Saturday, January 7, 2012

Harvard Wins Sloppy Ivy Opener as McNally Leads Way

by Scott Reed
WHRB Sports
My Opinion

Cambridge, MA - At its very core, the significance of Harvard's 63-47 win over the Dartmouth Big Green at Lavietes Pavilion was that it was just that - a win. The stated goal for this team is to win their second Ivy title, and Saturday served them well in that regard, as the Crimson are now 1-0 in conference play. Yet, for much of the game Harvard's performance was a tad worrisome, before a big run - sparked by the leadership of senior co-captain Oliver McNally- turned it around.

Unfortunately, for a while against Dartmouth it appeared that the malaise of Tuesday's loss at Fordham had not yet worn off. Although the Crimson jumped out to a 20-11 lead, they only scored three points in the final 7:11, taking a slim 23-22 lead to the locker room. Overall, those final minutes were played pretty sloppily - the Crimson tried and missed a host of three point baskets, Dartmouth ended the first half with eight offensive rebounds, mostly due to hustle.

Perhaps a bit of it could be contributed to the pressure of a conference opener. "I honestly was trying to get our kids to relax...I think that sometimes they can feel like a lot of weight is on their shoulders, especially during conference play, " Harvard head coach Tommy Amaker said of his speech at halftime

What transpired in the second half was first a continuance of the funk the Crimson seemed to have gotten caught in - Dartmouth would grab the lead, leading by six with just over fourteen minutes to play. Then, however, Harvard turned it around, on the strength of a 24-4 run over the next nine minutes, which proved to be the deciding stretch.
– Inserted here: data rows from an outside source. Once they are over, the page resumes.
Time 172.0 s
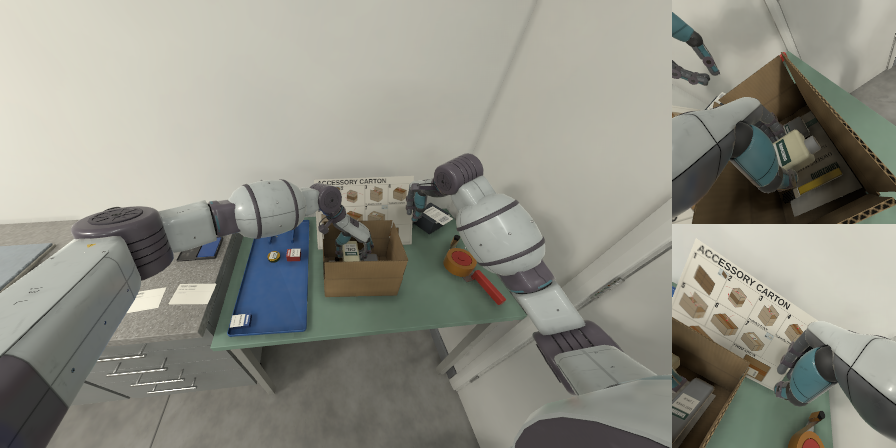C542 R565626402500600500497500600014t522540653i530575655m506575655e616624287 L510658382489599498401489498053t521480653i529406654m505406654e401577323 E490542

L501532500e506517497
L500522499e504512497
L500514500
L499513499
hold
That stretch and the resulting good play was welcomed warmly by the Crimson faithful, like an old friend that had not been seen in ages; indeed, other than the period at the end of the second half against Saint Josephs, the Crimson hadn't gone on quite a run in some time. One knew that Harvard would go off at some point - this team is too talented not to - but it was a matter of when it would.

"That's when I thought our kids really dug in and got the stops defensively, and our pace improved," said Amaker of that run. He attributed much of the turnaround to his senior guard, Oliver McNally. The co-captain from San Francisco, who would finish with a game-high seventeen points, initiated the comeback with made baskets and intensity on the defensive end.
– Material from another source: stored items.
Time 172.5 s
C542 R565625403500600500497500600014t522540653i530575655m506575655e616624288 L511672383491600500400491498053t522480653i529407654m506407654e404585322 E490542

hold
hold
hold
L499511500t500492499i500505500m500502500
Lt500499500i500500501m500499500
Afterwards, Amaker spoke glowingly of McNally: "Oliver is the spirit and leader of our team from a vocal standpoint...I thought he was outstanding [today]." Amaker also hinted that the guard was also vocal in the locker room and in the huddle, and provided praise for his leadership ability. "He's a tremendous leader, he's just wired that way. If he played a position in football, it would be quarterback....Whatever success we've had here during his time, you can contribute a lot of it to him."
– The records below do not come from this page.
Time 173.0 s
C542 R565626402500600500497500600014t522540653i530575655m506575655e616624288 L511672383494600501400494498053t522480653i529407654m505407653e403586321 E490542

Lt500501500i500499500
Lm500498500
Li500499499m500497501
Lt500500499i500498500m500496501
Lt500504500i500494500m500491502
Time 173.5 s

The importance of a senior leader like McNally cannot be understated, especially for a team that has the highest of expectations. Things may not all go smoothly in Ivy League play - Harvard's last two games have been evidence that even a great team can play poorly and fall on a given night - and whether the team is able to bounce back from disappointment may determine whether it gets its desired championship. And although it was sloppy Saturday, the Crimson were able to respond to rough stretches and get the win - and that says something about this team and its senior guard.